From a naturopathic perspective, apart from diet there are other potential triggers. Lead toxicity was a distinct possibility here, as he had worked with heavy metals and solvents for years. Chronic lead poisoning can result in reduced urate excretion.
Subjects regularly eating refined sugars (or fructose) show an increase in fasting uric acid levels. Epidemiological studies have linked increased intake of soft drinks with increased risk for gout (particularly those with high fructose corn syrup), but eating fresh fruit (high in fructose) is not so much of a problem, possible protection being provided by the extra vitamin C and antioxidants. So low-GI fruits, including berries and cherries, were added to his diet.
Alcohol is known to increase serum uric acid by altering liver metabolism and reducing uric acid excretion. Beer is a particular problem, followed by hard liquor, with the risk of gout from wine being lower (unless it is fermented in lead containers). It is not just the alcohol that’s at issue; both alcoholic beer and non-alcoholic beer can increase uric acid levels. The yeast used in the process of manufacture of beer is particularly high in purines.
While this gentleman’s symptoms improved with the change of diet, to better manage his condition there were further aspects we needed to consider, including increasing uric acid excretion and reducing uric acid production by inhibiting xanthine oxidase (the enzyme involved in purine metabolism).
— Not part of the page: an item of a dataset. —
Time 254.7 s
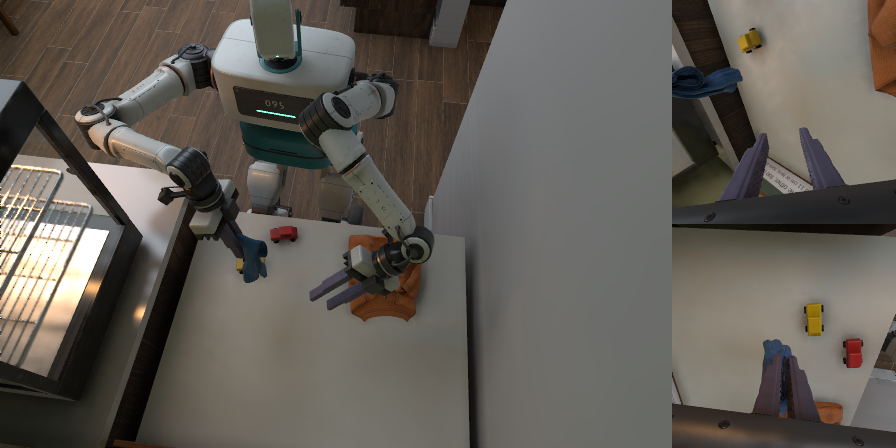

Continuing the dietary improvements, he was encouraged to lose weight (which he did) by better managing his blood sugar (supplementing with gymnema, fenugreek, R-lipoic acid and chromium) to stop his craving for sugars and fats.
He ceased drinking soft drinks (a common alternative for those quitting alcohol). As better alternatives, we introduced various herbal teas — herbs known to inhibit xanthine oxidase such as chrysanthemum flowers, green tea, rosemary and peppermint along with lavender and ginkgo. Olive leaf, cinnamon and resveratrol also show xanthine oxidase inhibitory activity. Green tea has the added benefit of increasing lead excretion (as does magnesium) and cinnamon assists in blood sugar management.
He varied the teas, adding nettle leaf, parsley and dandelion leaf, as these helped remove excess uric acid (and provided extra minerals). The teas also helped to increase his fluid intake, as drinking 2–3 litres of filtered water daily keeps the urine dilute and reduces the deposition of uric acid crystals. He added cherry juice (2 cups/day) and felt it helped. Cherries contain anthocyanidins, which help lower uric acid.
Other recommendations were added to increase uric acid excretion (celery seed) and to reduce inflammation (quercetin). A high-dose vitamin B complex improved liver health.
To improve his diet further and maintain adequate protein, I recommended low-purine foods. Chicken, pork, turkey, crab, lobster and eggs were good, as were lentils, chickpeas, sunflower seeds and grains like oatmeal and rice. Green leafy vegetables provided vital nutrients including magnesium, but needed to be chosen carefully to minimise oxalate intake. Parboiling them, tipping off the water then steaming them before eating removes most of the oxalic acid.